The aim was to assess the validity of the Hemoccult Sensa® test in detecting colorectal cancer in the above-mentioned outpatients.
Symptomatic outpatients without known established colorectal cancer risk factors and without visible rectal bleeding.
Hemoccult Sensa® was performed before endoscopic examination. Colorectal cancer was identified at histopathological examination. Patients completed a questionnaire about their symptoms before their first hospital appointment.
Eight of 256 patients were found to have colorectal cancer. Median patient age was 63 years. The positive predictive value, negative predictive value, sensitivity, and specificity of Hemoccult Sensa® for colorectal cancer were 10.5% (95% confidence interval [CI]: 6.8–14.3), 99.0% (95% CI: 97.8–100.0), 75.0% (95% CI: 69.7–80.3), and 79.4% (95% CI: 74.5–84.4).
Hemoccult Sensa® as the initial examination in symptomatic outpatients without known established colorectal cancer risk factors presenting without rectal bleeding has to be used with caution. We did not find Hemoccult Sensa® test to be an acceptable alternative to flexible sigmoidoscopy.

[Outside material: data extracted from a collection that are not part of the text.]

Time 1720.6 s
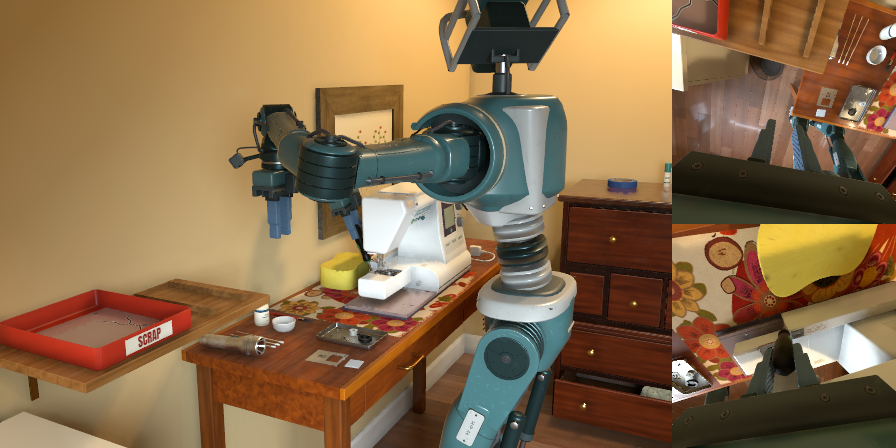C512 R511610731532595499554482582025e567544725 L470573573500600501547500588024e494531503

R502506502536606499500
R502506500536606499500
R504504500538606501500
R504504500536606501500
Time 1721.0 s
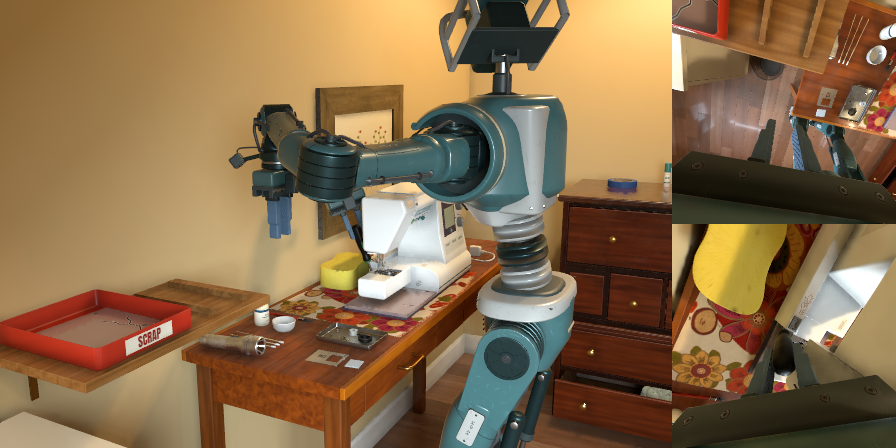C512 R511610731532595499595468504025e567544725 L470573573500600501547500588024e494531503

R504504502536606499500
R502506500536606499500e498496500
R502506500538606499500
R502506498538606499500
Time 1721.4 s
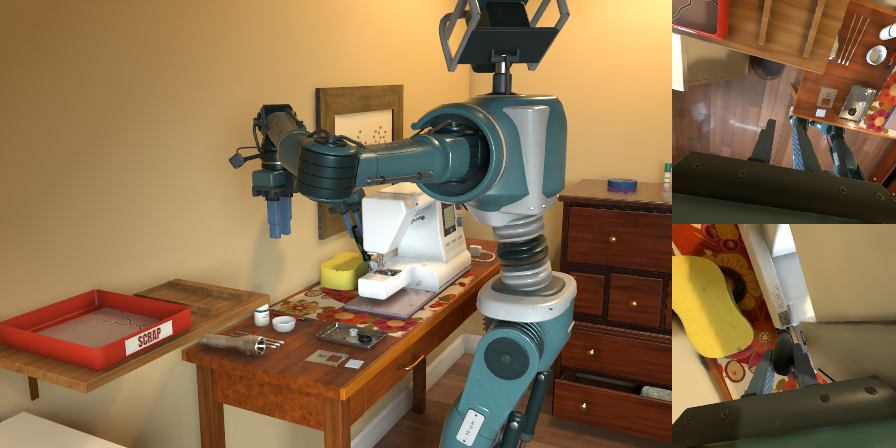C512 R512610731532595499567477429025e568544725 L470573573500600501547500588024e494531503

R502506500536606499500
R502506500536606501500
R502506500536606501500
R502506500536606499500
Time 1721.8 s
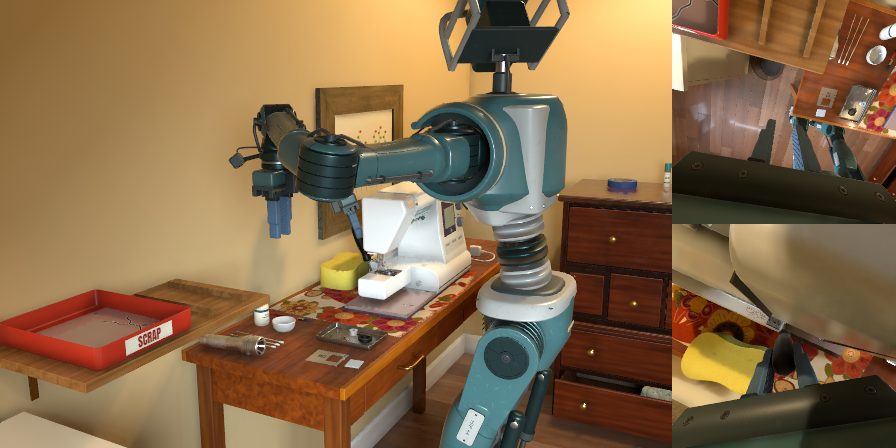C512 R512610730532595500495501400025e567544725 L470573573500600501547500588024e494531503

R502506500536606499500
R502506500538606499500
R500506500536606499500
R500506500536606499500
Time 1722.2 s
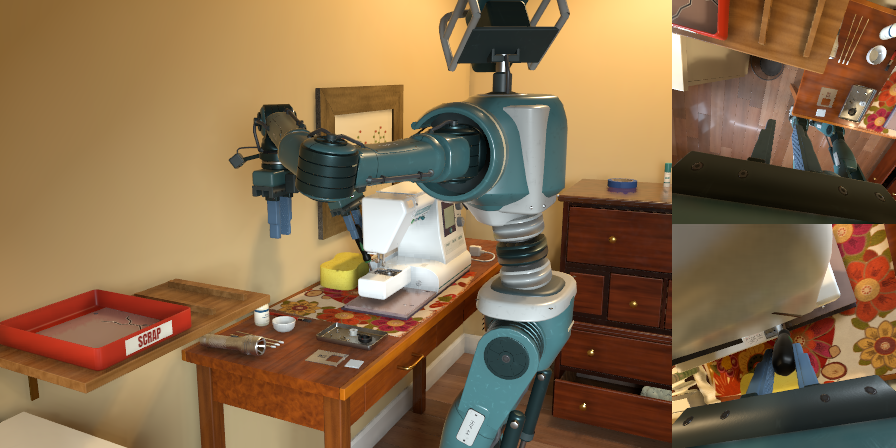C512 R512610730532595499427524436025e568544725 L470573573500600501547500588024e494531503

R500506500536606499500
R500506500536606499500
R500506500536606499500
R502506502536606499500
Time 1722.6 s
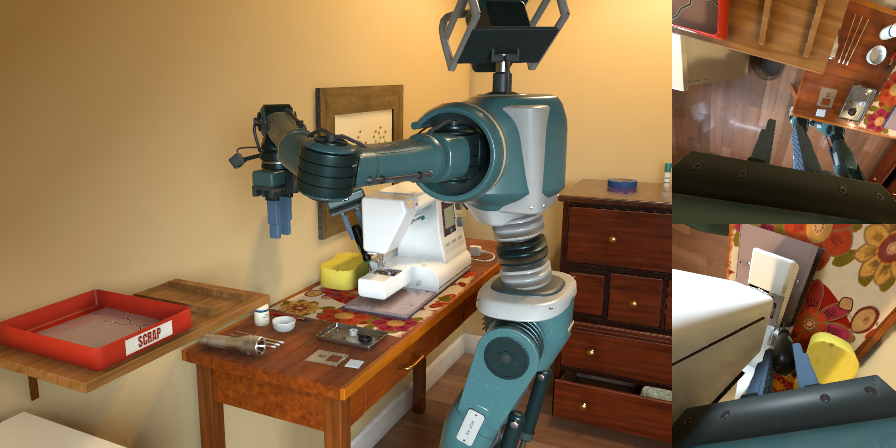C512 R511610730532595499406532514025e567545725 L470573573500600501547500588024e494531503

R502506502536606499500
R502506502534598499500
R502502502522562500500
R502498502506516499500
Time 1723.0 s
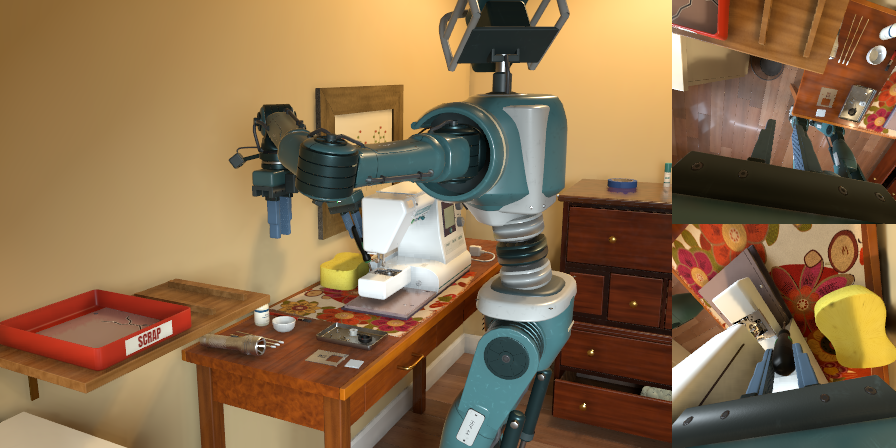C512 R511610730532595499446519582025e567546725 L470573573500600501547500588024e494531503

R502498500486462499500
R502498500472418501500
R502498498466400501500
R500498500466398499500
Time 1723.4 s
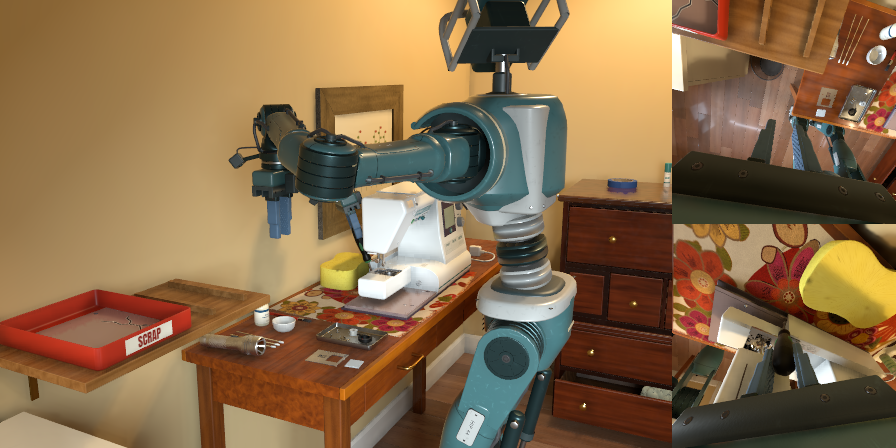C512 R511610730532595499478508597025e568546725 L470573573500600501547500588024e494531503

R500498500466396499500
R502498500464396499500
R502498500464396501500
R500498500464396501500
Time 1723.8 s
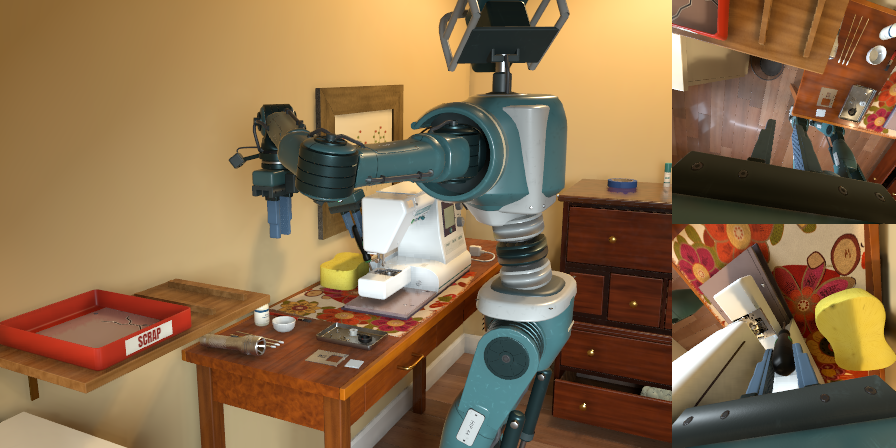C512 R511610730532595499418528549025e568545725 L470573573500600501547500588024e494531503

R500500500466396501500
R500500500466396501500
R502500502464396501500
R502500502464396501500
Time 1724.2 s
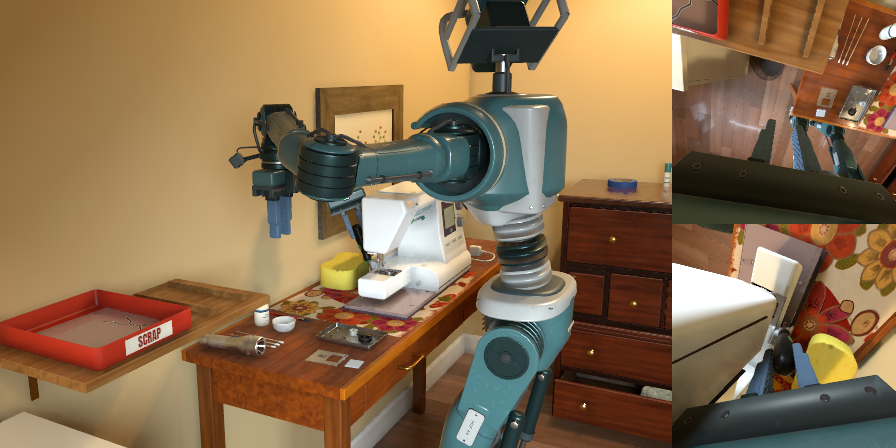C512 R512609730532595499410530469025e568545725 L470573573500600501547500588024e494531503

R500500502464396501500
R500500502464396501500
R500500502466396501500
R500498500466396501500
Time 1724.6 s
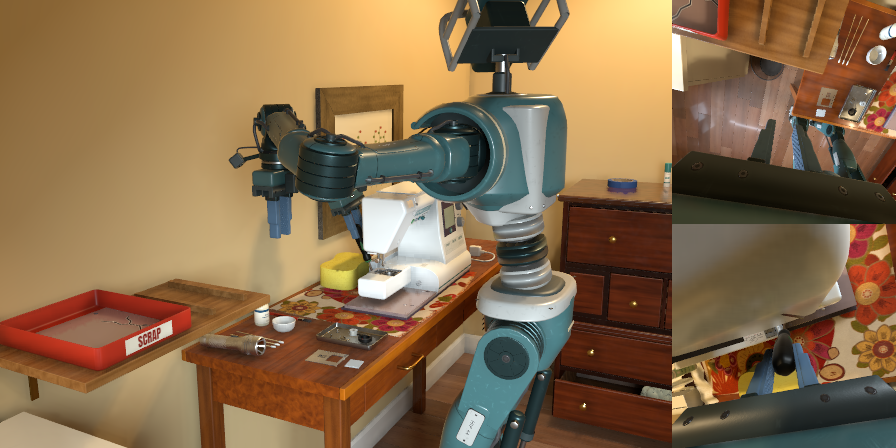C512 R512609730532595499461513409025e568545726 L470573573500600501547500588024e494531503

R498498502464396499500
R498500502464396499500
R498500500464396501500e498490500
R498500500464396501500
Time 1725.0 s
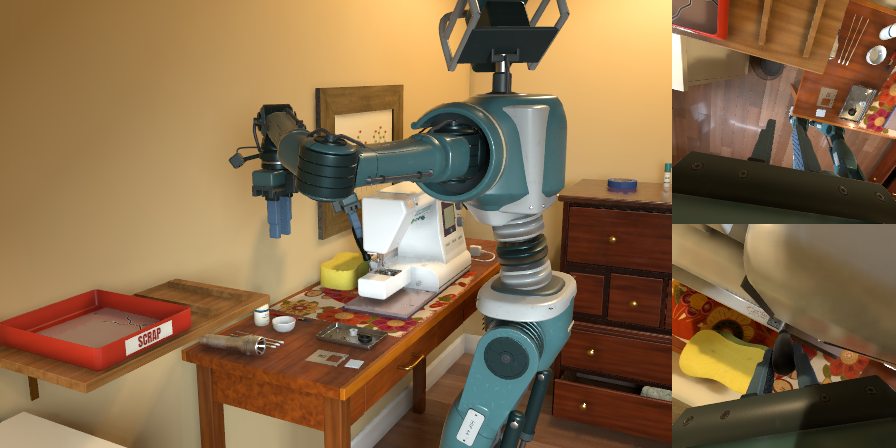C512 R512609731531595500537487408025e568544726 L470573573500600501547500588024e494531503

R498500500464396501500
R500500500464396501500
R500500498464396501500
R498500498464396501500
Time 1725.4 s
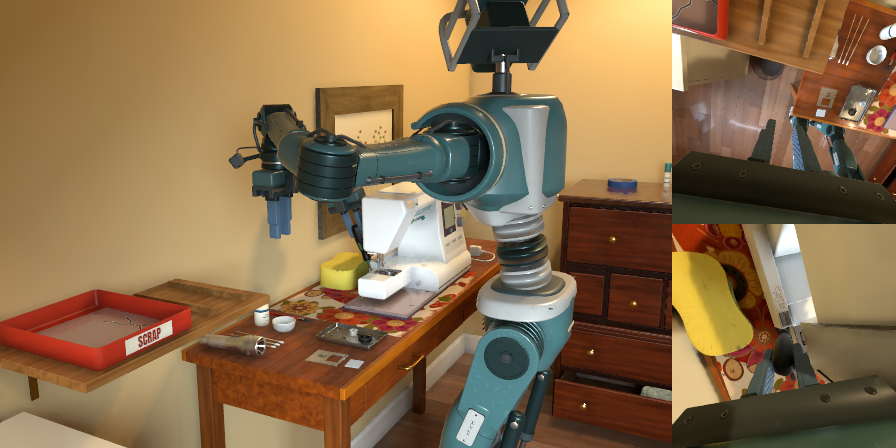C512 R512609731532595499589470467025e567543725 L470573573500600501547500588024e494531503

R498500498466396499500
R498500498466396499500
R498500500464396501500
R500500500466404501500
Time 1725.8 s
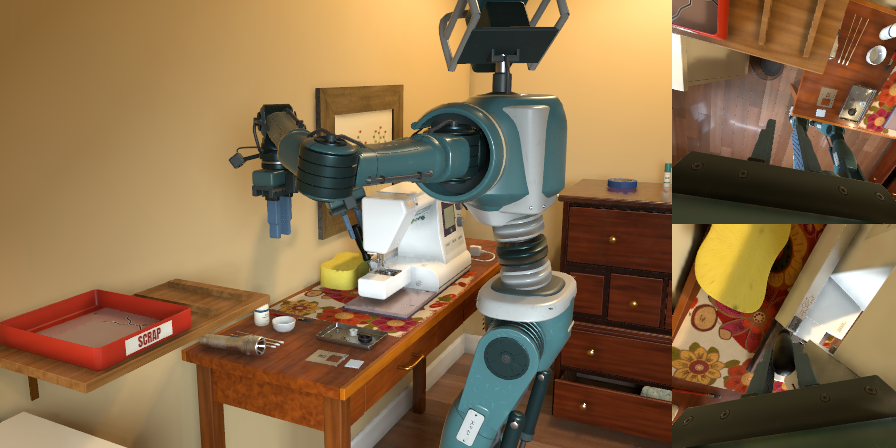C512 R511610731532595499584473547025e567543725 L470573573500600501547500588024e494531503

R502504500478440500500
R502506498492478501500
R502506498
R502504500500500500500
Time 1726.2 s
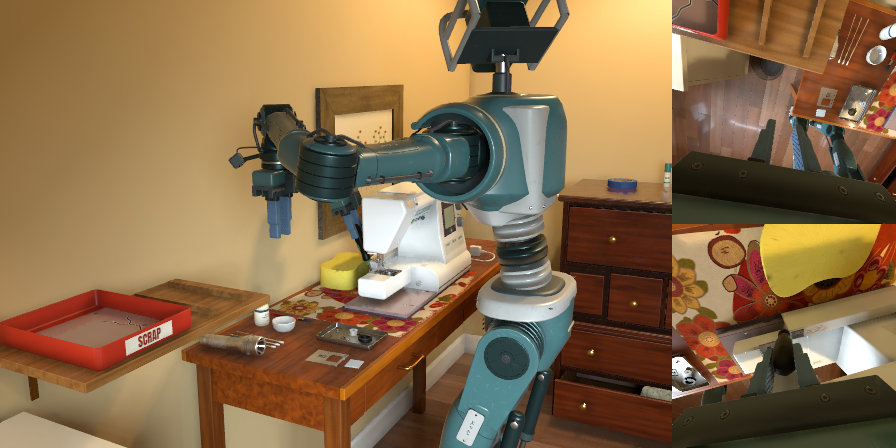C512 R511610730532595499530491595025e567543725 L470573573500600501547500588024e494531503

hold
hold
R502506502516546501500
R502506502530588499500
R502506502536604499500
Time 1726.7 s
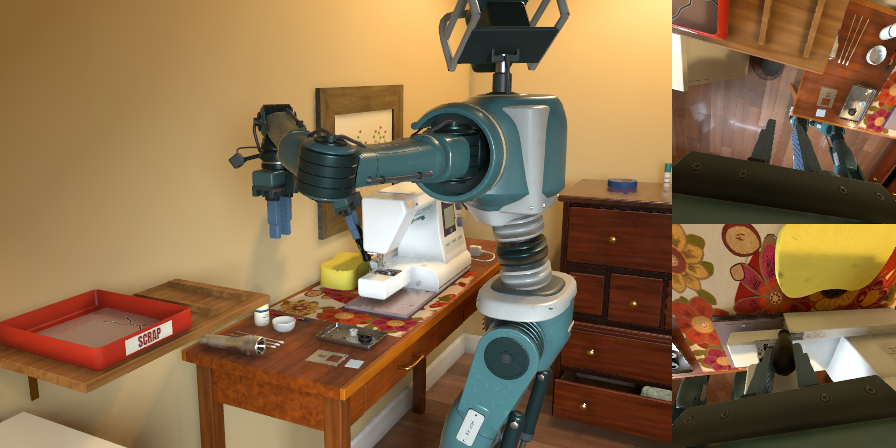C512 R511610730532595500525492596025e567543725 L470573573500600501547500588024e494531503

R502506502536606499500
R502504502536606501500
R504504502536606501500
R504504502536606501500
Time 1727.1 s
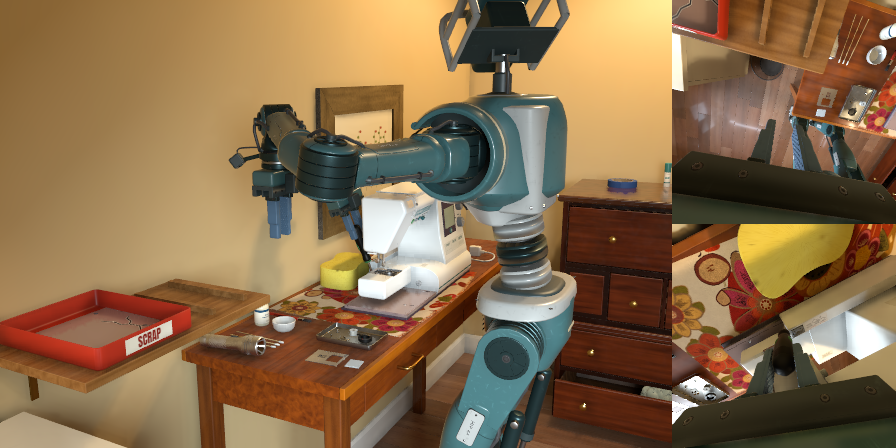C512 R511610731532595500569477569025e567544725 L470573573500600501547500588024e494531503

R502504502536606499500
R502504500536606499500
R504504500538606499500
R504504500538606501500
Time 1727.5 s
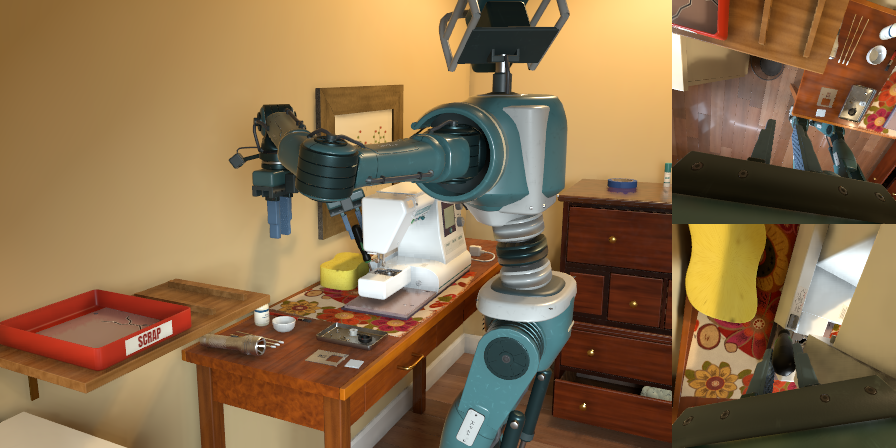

Colorectal cancer (CRC) is one of the most common cancers in Westernized countries1,2 and the number of cases is expected to rise as the population ages.3 The vast majority of CRCs are found in patients without established CRC risk factors4 who are diagnosed upon onset of symptoms or through routine screening. In Denmark, screening for CRC is not offered to the general public. In 2002, a new diagnostic strategy in symptomatic outpatients without known established CRC risk factors aged 40 or older and referred by general practitioners was implemented in Denmark. A fecal occult blood test (FOBT, Hemoccult Sensa®; Beckman Coulter Gmbh, Krefeld, Germany) was a part of the strategy in patients without visible rectal bleeding. Symptoms indicative of CRC – changes in bowel habits, abdominal pain. and unintentional loss of weight – are also prevalent both in the general population and in patients with benign disease,5–9 differentiation between patients with CRC and those with benign disease is difficult. Using patient history alone as an indication of CRC may lead many patients with benign conditions to undergo endoscopic examinations. Hemoccult Sensa® could be used as the initial diagnostic procedure for symptomatic outpatients without visible rectal bleeding.10
Earlier studies of the usefulness of FOBT in detecting CRC among symptomatic patients reported sensitivities ranging from 69% to 100%, specificities ranging from 73% to 89%, and positive predictive values ranging from 7% to 76%.10–14 These studies either evaluated the Hemoccult and Hemoccult II tests, which are less sensitive to fecal blood than Hemoccult Sensa®, and/or did not take into consideration reason for colonoscopy referral (eg, symptoms or routine surveillance), risk profile (patients with vs patients without established CRC risk factors), or presence of visible rectal bleeding. We aimed to access the validity of Hemoccult Sensa® in symptomatic outpatients without known established CRC risk factors aged 40 years or older presenting without visible rectal bleeding, and who were referred by general practitioners, by estimating the sensitivity, specificity, and predictive values of Hemoccult Sensa® for CRC.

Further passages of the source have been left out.